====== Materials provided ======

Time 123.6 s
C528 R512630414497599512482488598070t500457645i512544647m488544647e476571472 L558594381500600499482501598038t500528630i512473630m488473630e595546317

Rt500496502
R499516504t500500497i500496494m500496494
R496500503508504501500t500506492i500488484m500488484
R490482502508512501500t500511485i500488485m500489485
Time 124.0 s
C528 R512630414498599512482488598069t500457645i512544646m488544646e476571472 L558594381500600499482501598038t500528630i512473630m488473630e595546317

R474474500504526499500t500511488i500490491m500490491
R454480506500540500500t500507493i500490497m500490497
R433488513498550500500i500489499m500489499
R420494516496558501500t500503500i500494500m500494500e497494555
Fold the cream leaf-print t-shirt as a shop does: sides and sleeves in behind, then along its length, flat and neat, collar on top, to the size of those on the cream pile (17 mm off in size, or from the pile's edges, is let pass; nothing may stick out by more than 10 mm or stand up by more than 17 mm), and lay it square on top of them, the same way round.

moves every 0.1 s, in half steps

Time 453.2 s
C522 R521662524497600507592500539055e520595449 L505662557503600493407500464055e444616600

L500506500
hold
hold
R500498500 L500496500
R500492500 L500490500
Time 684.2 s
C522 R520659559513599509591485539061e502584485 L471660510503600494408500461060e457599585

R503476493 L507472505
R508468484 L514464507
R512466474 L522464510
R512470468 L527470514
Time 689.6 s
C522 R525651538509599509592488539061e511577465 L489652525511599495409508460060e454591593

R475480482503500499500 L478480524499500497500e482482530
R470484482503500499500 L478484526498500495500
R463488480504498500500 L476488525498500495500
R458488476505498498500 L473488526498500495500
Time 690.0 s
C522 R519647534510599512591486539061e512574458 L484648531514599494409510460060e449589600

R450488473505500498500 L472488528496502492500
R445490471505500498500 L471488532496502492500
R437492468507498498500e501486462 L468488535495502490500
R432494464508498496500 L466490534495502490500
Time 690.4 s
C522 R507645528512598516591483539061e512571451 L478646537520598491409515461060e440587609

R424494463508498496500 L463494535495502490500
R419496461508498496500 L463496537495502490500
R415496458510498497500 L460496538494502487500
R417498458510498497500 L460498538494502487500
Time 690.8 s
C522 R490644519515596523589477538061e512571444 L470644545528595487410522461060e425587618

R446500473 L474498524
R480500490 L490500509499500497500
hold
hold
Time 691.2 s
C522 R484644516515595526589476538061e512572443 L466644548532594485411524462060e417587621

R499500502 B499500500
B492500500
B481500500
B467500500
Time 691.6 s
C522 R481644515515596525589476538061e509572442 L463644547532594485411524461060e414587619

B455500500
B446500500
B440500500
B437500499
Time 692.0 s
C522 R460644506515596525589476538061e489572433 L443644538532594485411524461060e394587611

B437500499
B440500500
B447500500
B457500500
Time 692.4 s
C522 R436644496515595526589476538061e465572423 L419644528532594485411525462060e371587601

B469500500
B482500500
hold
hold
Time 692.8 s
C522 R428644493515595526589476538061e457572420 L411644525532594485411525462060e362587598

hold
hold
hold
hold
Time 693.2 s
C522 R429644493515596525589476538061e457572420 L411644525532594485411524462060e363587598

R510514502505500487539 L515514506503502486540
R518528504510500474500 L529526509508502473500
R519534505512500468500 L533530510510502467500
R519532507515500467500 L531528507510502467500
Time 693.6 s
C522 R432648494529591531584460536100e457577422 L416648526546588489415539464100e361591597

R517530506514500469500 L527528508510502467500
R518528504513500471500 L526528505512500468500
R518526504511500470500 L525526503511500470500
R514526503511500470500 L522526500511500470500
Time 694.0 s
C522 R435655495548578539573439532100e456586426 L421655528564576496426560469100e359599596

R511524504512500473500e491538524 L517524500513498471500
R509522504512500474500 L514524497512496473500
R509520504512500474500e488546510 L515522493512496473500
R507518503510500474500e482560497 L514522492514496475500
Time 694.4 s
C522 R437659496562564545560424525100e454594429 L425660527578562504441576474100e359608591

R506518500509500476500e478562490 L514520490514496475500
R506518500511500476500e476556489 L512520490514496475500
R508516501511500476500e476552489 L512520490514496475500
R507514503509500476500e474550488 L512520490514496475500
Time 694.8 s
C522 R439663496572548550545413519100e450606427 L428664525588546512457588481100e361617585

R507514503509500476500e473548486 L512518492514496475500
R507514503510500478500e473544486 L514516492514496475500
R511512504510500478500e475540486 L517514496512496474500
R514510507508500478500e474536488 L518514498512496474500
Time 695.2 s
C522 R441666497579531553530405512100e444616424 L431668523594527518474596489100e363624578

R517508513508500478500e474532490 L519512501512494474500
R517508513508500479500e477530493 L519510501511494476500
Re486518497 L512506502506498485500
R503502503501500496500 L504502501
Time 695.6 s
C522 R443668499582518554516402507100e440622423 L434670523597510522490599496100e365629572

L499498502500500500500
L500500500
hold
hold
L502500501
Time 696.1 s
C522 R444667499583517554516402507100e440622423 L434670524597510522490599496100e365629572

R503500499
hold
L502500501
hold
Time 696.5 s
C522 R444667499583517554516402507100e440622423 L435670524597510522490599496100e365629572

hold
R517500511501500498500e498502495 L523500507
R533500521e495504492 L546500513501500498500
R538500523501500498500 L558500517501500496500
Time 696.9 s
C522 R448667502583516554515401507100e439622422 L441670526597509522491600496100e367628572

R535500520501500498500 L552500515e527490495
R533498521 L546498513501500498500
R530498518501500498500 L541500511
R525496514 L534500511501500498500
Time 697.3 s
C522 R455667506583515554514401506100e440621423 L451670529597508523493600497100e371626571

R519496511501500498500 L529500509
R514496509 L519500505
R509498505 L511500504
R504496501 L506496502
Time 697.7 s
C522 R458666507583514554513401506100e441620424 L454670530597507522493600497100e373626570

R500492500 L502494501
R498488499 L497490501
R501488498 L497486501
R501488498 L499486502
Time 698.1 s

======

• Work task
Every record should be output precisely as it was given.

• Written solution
Time 123.6 s
C528 R512630414497599512482488598070t500457645i512544647m488544647e476571472 L558594381500600499482501598038t500528630i512473630m488473630e595546317

Rt500496502
R499516504t500500497i500496494m500496494
R496500503508504501500t500506492i500488484m500488484
R490482502508512501500t500511485i500488485m500489485
Time 124.0 s
C528 R512630414498599512482488598069t500457645i512544646m488544646e476571472 L558594381500600499482501598038t500528630i512473630m488473630e595546317

R474474500504526499500t500511488i500490491m500490491
R454480506500540500500t500507493i500490497m500490497
R433488513498550500500i500489499m500489499
R420494516496558501500t500503500i500494500m500494500e497494555
Fold the cream leaf-print t-shirt as a shop does: sides and sleeves in behind, then along its length, flat and neat, collar on top, to the size of those on the cream pile (17 mm off in size, or from the pile's edges, is let pass; nothing may stick out by more than 10 mm or stand up by more than 17 mm), and lay it square on top of them, the same way round.

moves every 0.1 s, in half steps

Time 453.2 s
C522 R521662524497600507592500539055e520595449 L505662557503600493407500464055e444616600

L500506500
hold
hold
R500498500 L500496500
R500492500 L500490500
Time 684.2 s
C522 R520659559513599509591485539061e502584485 L471660510503600494408500461060e457599585

R503476493 L507472505
R508468484 L514464507
R512466474 L522464510
R512470468 L527470514
Time 689.6 s
C522 R525651538509599509592488539061e511577465 L489652525511599495409508460060e454591593

R475480482503500499500 L478480524499500497500e482482530
R470484482503500499500 L478484526498500495500
R463488480504498500500 L476488525498500495500
R458488476505498498500 L473488526498500495500
Time 690.0 s
C522 R519647534510599512591486539061e512574458 L484648531514599494409510460060e449589600

R450488473505500498500 L472488528496502492500
R445490471505500498500 L471488532496502492500
R437492468507498498500e501486462 L468488535495502490500
R432494464508498496500 L466490534495502490500
Time 690.4 s
C522 R507645528512598516591483539061e512571451 L478646537520598491409515461060e440587609

R424494463508498496500 L463494535495502490500
R419496461508498496500 L463496537495502490500
R415496458510498497500 L460496538494502487500
R417498458510498497500 L460498538494502487500
Time 690.8 s
C522 R490644519515596523589477538061e512571444 L470644545528595487410522461060e425587618

R446500473 L474498524
R480500490 L490500509499500497500
hold
hold
Time 691.2 s
C522 R484644516515595526589476538061e512572443 L466644548532594485411524462060e417587621

R499500502 B499500500
B492500500
B481500500
B467500500
Time 691.6 s
C522 R481644515515596525589476538061e509572442 L463644547532594485411524461060e414587619

B455500500
B446500500
B440500500
B437500499
Time 692.0 s
C522 R460644506515596525589476538061e489572433 L443644538532594485411524461060e394587611

B437500499
B440500500
B447500500
B457500500
Time 692.4 s
C522 R436644496515595526589476538061e465572423 L419644528532594485411525462060e371587601

B469500500
B482500500
hold
hold
Time 692.8 s
C522 R428644493515595526589476538061e457572420 L411644525532594485411525462060e362587598

hold
hold
hold
hold
Time 693.2 s
C522 R429644493515596525589476538061e457572420 L411644525532594485411524462060e363587598

R510514502505500487539 L515514506503502486540
R518528504510500474500 L529526509508502473500
R519534505512500468500 L533530510510502467500
R519532507515500467500 L531528507510502467500
Time 693.6 s
C522 R432648494529591531584460536100e457577422 L416648526546588489415539464100e361591597

R517530506514500469500 L527528508510502467500
R518528504513500471500 L526528505512500468500
R518526504511500470500 L525526503511500470500
R514526503511500470500 L522526500511500470500
Time 694.0 s
C522 R435655495548578539573439532100e456586426 L421655528564576496426560469100e359599596

R511524504512500473500e491538524 L517524500513498471500
R509522504512500474500 L514524497512496473500
R509520504512500474500e488546510 L515522493512496473500
R507518503510500474500e482560497 L514522492514496475500
Time 694.4 s
C522 R437659496562564545560424525100e454594429 L425660527578562504441576474100e359608591

R506518500509500476500e478562490 L514520490514496475500
R506518500511500476500e476556489 L512520490514496475500
R508516501511500476500e476552489 L512520490514496475500
R507514503509500476500e474550488 L512520490514496475500
Time 694.8 s
C522 R439663496572548550545413519100e450606427 L428664525588546512457588481100e361617585

R507514503509500476500e473548486 L512518492514496475500
R507514503510500478500e473544486 L514516492514496475500
R511512504510500478500e475540486 L517514496512496474500
R514510507508500478500e474536488 L518514498512496474500
Time 695.2 s
C522 R441666497579531553530405512100e444616424 L431668523594527518474596489100e363624578

R517508513508500478500e474532490 L519512501512494474500
R517508513508500479500e477530493 L519510501511494476500
Re486518497 L512506502506498485500
R503502503501500496500 L504502501
Time 695.6 s
C522 R443668499582518554516402507100e440622423 L434670523597510522490599496100e365629572

L499498502500500500500
L500500500
hold
hold
L502500501
Time 696.1 s
C522 R444667499583517554516402507100e440622423 L434670524597510522490599496100e365629572

R503500499
hold
L502500501
hold
Time 696.5 s
C522 R444667499583517554516402507100e440622423 L435670524597510522490599496100e365629572

hold
R517500511501500498500e498502495 L523500507
R533500521e495504492 L546500513501500498500
R538500523501500498500 L558500517501500496500
Time 696.9 s
C522 R448667502583516554515401507100e439622422 L441670526597509522491600496100e367628572

R535500520501500498500 L552500515e527490495
R533498521 L546498513501500498500
R530498518501500498500 L541500511
R525496514 L534500511501500498500
Time 697.3 s
C522 R455667506583515554514401506100e440621423 L451670529597508523493600497100e371626571

R519496511501500498500 L529500509
R514496509 L519500505
R509498505 L511500504
R504496501 L506496502
Time 697.7 s
C522 R458666507583514554513401506100e441620424 L454670530597507522493600497100e373626570

R500492500 L502494501
R498488499 L497490501
R501488498 L497486501
R501488498 L499486502
Time 698.1 s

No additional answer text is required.